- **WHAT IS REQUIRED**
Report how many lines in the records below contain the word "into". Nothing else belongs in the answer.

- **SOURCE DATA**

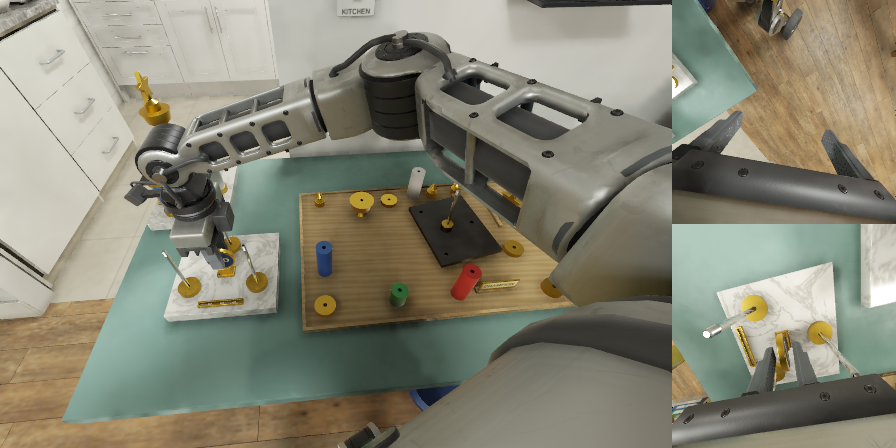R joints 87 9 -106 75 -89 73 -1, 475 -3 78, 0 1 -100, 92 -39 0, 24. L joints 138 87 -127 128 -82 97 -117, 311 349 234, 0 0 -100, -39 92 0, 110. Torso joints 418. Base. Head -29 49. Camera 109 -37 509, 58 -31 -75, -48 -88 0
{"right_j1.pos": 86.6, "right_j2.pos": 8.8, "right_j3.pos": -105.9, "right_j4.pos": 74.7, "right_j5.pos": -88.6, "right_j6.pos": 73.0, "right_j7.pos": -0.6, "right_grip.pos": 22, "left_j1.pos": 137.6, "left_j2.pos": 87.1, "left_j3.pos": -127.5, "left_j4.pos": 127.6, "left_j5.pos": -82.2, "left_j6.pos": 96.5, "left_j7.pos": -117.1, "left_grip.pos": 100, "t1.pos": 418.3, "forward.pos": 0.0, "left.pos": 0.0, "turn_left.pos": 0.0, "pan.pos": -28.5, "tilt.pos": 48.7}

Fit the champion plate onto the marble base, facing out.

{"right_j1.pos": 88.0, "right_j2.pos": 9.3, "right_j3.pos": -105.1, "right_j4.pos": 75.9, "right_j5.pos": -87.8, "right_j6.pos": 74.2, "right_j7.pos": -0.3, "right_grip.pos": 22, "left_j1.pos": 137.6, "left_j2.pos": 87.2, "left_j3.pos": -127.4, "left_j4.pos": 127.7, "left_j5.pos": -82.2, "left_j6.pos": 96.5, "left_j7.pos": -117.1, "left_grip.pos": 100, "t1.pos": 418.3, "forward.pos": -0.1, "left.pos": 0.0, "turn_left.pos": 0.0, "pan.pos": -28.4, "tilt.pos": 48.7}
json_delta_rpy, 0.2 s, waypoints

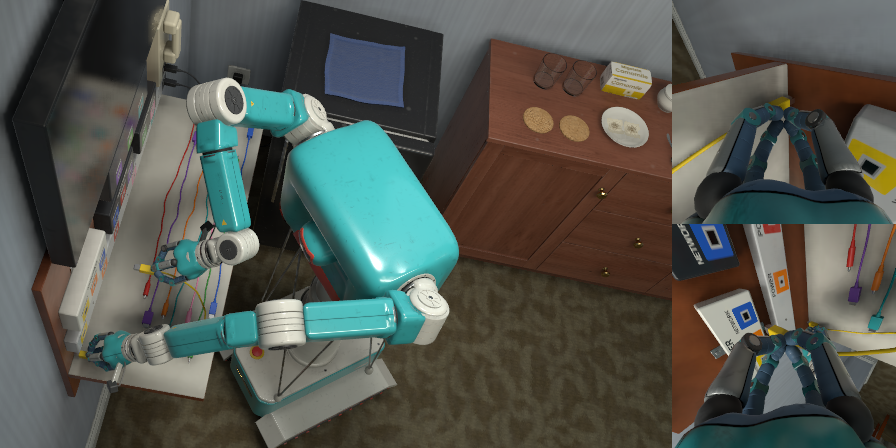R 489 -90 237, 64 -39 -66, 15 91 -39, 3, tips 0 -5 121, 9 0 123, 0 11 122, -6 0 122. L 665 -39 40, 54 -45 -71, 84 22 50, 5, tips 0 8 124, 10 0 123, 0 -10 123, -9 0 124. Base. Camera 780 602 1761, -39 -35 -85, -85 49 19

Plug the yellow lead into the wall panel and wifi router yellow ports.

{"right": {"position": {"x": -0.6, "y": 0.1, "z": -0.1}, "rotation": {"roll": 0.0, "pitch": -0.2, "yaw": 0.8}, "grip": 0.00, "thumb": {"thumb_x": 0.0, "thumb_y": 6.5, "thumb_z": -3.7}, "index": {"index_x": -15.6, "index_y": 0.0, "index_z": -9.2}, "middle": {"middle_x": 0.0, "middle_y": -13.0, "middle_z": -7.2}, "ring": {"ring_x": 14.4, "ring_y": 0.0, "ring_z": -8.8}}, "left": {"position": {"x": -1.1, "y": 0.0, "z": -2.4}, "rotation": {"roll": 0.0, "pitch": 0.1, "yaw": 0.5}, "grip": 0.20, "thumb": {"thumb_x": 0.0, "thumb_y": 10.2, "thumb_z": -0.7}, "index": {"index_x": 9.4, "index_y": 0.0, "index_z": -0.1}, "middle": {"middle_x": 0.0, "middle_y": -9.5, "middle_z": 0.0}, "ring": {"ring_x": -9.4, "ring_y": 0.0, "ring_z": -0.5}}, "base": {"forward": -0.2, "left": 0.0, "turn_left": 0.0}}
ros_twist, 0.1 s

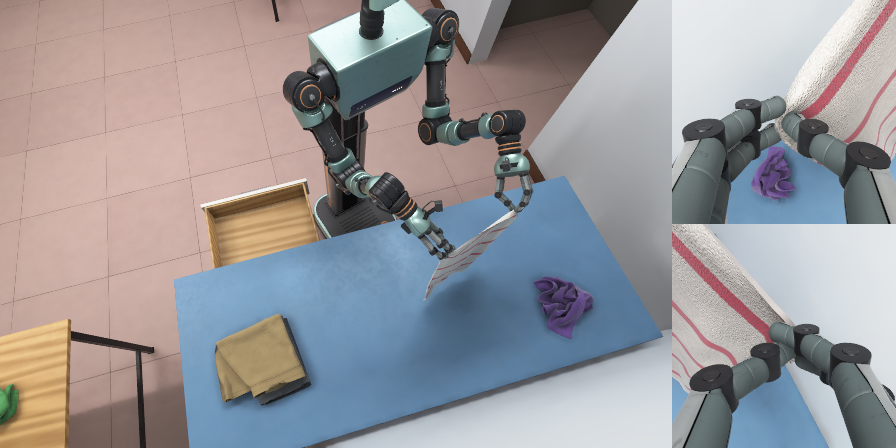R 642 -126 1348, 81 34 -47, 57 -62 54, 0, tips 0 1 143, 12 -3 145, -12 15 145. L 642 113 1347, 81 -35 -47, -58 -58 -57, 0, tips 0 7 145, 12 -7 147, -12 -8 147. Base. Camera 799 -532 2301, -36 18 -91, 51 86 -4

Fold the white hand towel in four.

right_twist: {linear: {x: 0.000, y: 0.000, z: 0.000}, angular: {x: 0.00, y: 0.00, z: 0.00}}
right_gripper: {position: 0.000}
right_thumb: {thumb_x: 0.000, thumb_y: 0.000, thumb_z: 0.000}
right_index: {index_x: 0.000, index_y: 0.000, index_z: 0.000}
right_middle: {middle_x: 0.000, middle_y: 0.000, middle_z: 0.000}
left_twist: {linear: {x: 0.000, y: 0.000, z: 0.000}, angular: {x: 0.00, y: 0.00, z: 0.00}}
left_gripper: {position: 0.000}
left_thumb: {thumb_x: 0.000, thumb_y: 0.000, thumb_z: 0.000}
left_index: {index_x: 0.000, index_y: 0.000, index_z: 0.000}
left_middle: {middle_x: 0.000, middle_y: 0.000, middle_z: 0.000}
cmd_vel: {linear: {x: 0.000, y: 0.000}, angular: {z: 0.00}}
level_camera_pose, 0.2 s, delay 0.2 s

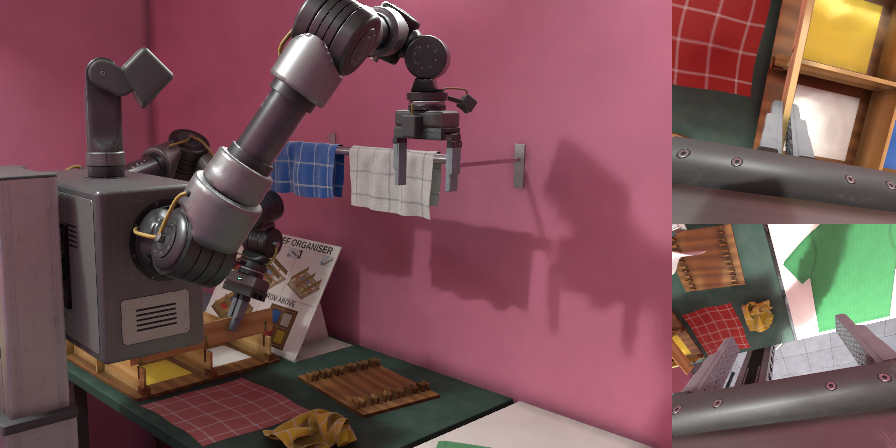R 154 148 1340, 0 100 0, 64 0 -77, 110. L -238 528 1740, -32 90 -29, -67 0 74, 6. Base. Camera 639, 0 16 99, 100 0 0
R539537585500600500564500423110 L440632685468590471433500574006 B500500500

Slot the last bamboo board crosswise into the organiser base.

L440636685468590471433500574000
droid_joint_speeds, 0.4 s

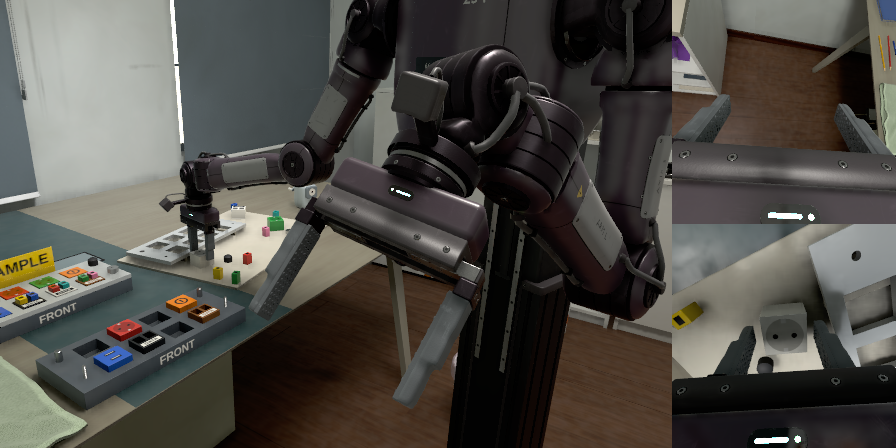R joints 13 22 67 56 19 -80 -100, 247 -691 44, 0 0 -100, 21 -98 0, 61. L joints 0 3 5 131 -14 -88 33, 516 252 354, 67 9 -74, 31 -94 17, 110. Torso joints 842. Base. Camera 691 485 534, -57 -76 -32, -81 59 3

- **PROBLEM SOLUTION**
2